Bet on India

Sunday, July 29, 2007

IN LARGE PART, modern U.S. nuclear nonproliferation policy began with India. India received U.S. aid under the "Atoms for Peace" program of the early Cold War era -- only to lose its U.S. fuel supply because India, which had refused to sign the 1968 nuclear Non-Proliferation Treaty (NPT), exploded a nuclear "device" in 1974. Decades of U.S. noncooperation with India's civilian atomic energy program were intended to teach India, and the world, a lesson: You will not prosper if you go nuclear outside the system of international safeguards.

Friday marked another step toward the end of that policy -- also with India. The Bush administration and New Delhi announced the principles by which the United States will resume sales of civilian nuclear fuel and technology to India, as promised by President Bush in July 2005. The fine print of the agreement, which must still be approved by the 45-nation Nuclear Suppliers Group and by Congress, has not yet been released. But the big picture is clear: The administration is betting that the benefits to the United States and the world of a "strategic partnership" with India outweigh the risks of a giant exception to the old rules of the nonproliferation game.

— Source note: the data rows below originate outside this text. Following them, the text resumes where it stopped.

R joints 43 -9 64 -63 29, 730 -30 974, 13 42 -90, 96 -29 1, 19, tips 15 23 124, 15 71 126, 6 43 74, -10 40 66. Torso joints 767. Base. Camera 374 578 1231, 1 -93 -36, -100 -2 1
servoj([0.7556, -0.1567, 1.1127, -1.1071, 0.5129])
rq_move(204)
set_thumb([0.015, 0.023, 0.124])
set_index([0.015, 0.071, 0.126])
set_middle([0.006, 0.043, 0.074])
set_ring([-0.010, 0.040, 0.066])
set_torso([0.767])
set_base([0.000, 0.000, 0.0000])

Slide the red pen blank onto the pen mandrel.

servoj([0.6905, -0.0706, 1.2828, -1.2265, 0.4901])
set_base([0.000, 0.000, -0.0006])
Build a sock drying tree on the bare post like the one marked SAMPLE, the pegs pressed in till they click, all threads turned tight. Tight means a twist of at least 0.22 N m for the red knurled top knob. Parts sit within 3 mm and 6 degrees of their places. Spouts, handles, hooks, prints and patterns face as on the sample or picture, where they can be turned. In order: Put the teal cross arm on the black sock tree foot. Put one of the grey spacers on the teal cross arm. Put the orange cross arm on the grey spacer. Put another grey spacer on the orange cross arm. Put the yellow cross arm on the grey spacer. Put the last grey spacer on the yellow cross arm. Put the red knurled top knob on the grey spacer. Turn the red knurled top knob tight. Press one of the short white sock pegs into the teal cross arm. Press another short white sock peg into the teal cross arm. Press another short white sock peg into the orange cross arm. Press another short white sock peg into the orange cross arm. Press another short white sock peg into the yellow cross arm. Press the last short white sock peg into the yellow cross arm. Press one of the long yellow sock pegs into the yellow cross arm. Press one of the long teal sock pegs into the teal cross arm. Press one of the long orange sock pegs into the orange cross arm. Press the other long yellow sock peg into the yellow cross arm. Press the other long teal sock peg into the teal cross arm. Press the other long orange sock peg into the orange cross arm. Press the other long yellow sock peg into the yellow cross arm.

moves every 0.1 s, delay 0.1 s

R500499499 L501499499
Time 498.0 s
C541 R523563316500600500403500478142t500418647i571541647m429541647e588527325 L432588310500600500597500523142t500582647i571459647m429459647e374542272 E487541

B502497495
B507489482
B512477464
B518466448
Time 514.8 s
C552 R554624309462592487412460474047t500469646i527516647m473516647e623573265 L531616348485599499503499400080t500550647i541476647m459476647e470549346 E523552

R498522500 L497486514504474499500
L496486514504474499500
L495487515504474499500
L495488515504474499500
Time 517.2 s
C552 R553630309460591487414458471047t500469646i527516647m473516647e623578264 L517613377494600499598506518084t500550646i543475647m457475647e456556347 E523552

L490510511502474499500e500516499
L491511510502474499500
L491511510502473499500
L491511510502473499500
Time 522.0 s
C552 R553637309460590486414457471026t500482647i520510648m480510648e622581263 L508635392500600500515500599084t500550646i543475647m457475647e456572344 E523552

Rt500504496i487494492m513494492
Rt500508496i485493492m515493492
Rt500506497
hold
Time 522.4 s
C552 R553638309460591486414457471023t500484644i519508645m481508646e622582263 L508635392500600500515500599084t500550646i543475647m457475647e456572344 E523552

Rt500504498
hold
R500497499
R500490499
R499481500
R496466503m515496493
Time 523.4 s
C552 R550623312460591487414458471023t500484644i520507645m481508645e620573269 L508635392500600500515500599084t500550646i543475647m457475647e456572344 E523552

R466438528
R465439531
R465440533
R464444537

There are good reasons to make the bet. India is a booming democracy of more than 1 billion people, clearly destined to play a growing role on the world stage. It can help the United States as a trading partner and as a strategic counterweight to China and Islamic extremists. If India uses more nuclear energy, it will emit less greenhouse gas. Perhaps most important, India has developed its own nuclear arsenal without selling materials or know-how to other potentially dangerous states. This is more than can be said for Pakistan, home of the notorious A.Q. Khan nuclear network.

You can call this a double standard, as some of the agreement's critics do: one set of rules for countries we like, another for those we don't. Or you can call it realism: The agreement provides for more international supervision of India's nuclear fuel cycle than there would be without it. For example, it allows India to reprocess atomic fuel but at a new facility under International Atomic Energy Agency supervision, to protect against its diversion into weapons. The case for admitting India to the nuclear club is based on the plausible notion that the political character of a nuclear-armed state can be as important, or more important, than its signature on the NPT. North Korea, a Stalinist dictatorship, went nuclear while a member of the NPT; the Islamic Republic of Iran appears headed down the same road. Yet India's democratic system and its manifest interest in joining the global free-market economy suggest that it will behave responsibly.

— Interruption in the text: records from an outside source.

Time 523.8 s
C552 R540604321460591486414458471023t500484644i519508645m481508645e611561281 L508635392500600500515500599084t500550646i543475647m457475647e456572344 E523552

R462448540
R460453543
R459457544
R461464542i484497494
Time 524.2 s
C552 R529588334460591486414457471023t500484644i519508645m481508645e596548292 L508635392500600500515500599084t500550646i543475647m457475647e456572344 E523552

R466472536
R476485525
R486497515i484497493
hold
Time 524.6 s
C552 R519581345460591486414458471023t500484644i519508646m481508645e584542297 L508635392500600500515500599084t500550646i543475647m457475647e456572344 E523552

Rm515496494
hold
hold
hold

Or so it must be hoped. The few details of the agreement released Friday suggest that it is very favorable to India indeed, while skating close to the edge of U.S. law. For example, the United States committed to helping India accumulate a nuclear fuel stockpile, thus insulating New Delhi against the threat, provided for by U.S. law, of a supply cutoff in the unlikely event that India resumes weapons testing. Congress is also asking appropriate questions about India's military-to-military contacts with Iran and about New Delhi's stubborn habit of attending meetings of "non-aligned" countries at which Cuba, Venezuela and others bash the United States. As Congress considers this deal, India might well focus on what it can do to show that it, too, thinks of the new strategic partnership with Washington as a two-way street.